When it comes to his own work, there are still missed opportunities. Regarding his masterwork, he expects the time for him to write it has long passed. 

“I’m getting better at what I’m doing, but I’ve got less energy. I don’t have time to write the great Welsh novel….I’d like to be a short-story writer if I had the courage.” 

‘Unflagging and Unfailingly Inventive’

It wasn’t until he was 17 years old that Gower would spend a fated summer on Bardsey Island. Off the shore of the Llyn Peninsula, the island of only 11 inhabitants is famed as the legendary final resting place of Merlin. On this occasion, his love for the small piece of green fixed in the sea seems less related to its history, and more to the freedom it offered him in his youth. 

“I can never leave there…It was the perfect summer. I can’t swim, but I did that summer. I swam out to my own lobster pots to get lobsters from a shallow bay.”  

Gower has not stopped taking advantage of this freedom, flitting between Wales and Patagonia like a manx shearwater, California and Ireland as a galley. There are people who, having lived a life akin to his in interest and intrigue, would be wholly more full of themselves. Instead, there is a reservedness to Gower that, at times, borders almost on the unconfident. 

With excitement, I tell him I have bought my stepmother one of his books and I will be back shortly with her review. 

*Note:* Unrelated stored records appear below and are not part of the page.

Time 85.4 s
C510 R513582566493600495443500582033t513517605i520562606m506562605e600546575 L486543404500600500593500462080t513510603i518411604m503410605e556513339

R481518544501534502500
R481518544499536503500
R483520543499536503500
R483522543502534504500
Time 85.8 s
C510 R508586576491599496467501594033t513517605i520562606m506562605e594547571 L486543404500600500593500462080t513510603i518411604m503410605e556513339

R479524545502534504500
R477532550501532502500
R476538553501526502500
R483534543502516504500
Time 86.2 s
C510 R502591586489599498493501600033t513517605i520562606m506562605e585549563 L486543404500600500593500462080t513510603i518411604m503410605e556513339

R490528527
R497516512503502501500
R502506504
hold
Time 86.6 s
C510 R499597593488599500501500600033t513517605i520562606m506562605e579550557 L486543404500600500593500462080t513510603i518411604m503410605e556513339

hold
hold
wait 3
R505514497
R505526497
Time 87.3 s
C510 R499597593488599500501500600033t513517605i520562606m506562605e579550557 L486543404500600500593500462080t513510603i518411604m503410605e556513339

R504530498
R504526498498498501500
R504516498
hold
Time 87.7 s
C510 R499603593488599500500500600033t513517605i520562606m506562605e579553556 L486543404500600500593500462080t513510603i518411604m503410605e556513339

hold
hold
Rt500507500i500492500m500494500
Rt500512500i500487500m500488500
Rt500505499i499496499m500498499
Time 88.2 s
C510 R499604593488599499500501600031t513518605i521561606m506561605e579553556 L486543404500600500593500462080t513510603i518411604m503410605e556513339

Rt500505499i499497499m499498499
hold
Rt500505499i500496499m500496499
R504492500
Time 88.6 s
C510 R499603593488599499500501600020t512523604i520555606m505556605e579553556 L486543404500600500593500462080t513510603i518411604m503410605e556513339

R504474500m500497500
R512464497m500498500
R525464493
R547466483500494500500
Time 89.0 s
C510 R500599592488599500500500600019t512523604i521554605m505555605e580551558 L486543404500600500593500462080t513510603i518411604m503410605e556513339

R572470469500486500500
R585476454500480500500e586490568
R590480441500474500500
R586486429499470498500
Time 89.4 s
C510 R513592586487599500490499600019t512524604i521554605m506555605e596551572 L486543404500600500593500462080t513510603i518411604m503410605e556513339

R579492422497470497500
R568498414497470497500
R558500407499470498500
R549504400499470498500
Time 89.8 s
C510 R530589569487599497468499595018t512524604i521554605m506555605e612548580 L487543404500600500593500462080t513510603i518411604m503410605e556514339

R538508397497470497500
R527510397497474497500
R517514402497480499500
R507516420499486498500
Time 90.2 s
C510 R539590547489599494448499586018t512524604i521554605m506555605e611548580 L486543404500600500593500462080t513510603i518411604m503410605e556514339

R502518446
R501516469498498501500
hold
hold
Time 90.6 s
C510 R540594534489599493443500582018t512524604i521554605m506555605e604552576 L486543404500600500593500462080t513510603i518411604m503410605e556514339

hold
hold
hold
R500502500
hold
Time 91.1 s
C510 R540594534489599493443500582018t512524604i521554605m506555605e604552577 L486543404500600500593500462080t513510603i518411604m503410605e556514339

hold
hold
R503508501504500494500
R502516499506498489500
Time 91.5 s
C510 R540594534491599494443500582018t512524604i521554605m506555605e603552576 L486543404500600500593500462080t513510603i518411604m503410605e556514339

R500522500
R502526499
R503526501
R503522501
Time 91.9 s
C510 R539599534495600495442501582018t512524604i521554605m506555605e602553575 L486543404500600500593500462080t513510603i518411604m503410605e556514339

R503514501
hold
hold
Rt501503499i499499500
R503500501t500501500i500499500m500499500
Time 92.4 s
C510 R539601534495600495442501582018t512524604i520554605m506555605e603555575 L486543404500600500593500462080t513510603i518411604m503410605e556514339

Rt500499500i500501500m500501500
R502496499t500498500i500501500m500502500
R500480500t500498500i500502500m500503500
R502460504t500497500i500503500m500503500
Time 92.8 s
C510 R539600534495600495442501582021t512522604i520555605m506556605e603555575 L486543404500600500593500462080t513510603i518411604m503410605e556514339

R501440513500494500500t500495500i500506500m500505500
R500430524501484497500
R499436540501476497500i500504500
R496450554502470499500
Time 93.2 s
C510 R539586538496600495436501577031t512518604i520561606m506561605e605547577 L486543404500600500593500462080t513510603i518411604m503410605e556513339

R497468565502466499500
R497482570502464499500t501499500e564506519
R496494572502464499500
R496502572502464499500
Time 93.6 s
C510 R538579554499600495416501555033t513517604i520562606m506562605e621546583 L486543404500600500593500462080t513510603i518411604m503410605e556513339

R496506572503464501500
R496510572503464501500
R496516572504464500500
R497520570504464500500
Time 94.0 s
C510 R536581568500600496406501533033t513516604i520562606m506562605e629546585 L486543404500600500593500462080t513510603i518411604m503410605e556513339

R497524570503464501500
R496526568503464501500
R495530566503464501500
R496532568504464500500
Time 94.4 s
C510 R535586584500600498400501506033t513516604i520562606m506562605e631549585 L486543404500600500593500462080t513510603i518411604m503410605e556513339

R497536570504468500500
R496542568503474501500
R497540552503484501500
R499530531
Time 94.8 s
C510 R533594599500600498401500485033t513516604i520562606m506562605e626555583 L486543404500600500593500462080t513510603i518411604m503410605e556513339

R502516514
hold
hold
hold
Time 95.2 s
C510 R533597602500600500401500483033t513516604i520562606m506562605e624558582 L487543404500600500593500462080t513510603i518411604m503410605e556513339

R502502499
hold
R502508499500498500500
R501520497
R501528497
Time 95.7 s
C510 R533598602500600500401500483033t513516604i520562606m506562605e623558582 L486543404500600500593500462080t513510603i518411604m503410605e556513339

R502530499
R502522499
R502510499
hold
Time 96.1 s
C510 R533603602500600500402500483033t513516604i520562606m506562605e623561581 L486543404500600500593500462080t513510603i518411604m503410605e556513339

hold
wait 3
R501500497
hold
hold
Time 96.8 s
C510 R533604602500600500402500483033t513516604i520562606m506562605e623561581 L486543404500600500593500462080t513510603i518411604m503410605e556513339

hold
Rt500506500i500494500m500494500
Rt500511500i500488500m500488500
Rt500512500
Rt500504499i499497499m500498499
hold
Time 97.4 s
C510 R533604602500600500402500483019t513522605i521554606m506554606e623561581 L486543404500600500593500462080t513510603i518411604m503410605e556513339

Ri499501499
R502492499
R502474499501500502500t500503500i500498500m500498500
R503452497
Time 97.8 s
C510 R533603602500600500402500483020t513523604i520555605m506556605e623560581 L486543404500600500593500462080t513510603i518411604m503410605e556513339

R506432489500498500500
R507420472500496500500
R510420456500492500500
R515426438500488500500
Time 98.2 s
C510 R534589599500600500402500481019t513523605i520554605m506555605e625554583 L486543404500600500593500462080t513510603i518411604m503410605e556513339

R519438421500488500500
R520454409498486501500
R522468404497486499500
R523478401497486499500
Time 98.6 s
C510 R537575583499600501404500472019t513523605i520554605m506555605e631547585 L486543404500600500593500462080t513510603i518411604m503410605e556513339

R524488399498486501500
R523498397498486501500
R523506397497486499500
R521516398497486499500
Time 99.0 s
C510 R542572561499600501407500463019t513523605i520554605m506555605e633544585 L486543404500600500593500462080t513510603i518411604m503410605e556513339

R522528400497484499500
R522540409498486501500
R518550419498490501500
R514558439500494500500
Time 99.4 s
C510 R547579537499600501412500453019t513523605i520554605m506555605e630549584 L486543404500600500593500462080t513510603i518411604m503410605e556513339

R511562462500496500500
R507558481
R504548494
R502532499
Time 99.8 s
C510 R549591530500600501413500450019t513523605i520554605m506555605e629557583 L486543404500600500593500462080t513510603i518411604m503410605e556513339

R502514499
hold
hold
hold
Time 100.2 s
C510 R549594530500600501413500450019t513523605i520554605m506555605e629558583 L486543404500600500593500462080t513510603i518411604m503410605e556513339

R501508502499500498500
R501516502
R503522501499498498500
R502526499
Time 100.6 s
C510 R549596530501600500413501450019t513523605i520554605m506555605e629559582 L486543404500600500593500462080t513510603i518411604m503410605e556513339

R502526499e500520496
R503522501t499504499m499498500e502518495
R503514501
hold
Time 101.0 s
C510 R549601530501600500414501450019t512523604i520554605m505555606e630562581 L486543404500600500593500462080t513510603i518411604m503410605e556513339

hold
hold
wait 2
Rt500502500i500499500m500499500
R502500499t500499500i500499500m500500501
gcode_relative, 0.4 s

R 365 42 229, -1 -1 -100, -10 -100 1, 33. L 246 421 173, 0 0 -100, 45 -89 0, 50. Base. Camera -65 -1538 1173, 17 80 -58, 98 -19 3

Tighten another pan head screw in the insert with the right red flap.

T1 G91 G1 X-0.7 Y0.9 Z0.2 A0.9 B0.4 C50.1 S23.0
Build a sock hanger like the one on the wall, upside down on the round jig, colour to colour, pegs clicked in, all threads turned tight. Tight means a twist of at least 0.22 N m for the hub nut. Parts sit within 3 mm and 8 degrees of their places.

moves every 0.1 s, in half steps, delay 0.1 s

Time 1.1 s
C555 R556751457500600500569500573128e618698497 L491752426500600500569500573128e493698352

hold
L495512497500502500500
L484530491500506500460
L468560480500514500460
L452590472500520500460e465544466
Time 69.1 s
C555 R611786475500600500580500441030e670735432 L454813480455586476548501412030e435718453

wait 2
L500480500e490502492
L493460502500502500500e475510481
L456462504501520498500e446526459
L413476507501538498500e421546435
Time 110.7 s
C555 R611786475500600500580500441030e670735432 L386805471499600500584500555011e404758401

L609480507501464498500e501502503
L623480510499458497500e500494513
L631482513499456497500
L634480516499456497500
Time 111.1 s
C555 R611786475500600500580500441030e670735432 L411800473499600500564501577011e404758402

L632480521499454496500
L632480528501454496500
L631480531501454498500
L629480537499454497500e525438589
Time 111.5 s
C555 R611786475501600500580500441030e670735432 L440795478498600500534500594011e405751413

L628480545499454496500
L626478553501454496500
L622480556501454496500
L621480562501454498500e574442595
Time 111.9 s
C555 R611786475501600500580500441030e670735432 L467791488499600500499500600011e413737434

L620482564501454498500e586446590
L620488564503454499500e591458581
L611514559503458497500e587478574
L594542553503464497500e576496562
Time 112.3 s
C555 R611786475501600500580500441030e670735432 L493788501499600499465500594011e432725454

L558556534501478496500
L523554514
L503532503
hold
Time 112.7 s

“Oh, if she hates it don’t tell me,” he asks, though he does not break his warm eye contact. Instead, he smiles. 

“Spare me that.” 

After the seminar is over, we walk out of the building together. He becomes smaller somehow under the corduroy pullover, no longer the lecturer but the writer. It is his turn to ask questions of strangers, of friends, of characters. In an instant, he is ready to find sense in my nonsense, put syrup on the waffle. 

“There are 3 million people in Wales, that’s 3 million stories.” 

It seems he has already collected a few thousand of those stories. But, I suspect that, even with the coming 11 weeks’ worth, we will have barely scratched the surface of Jon Gower.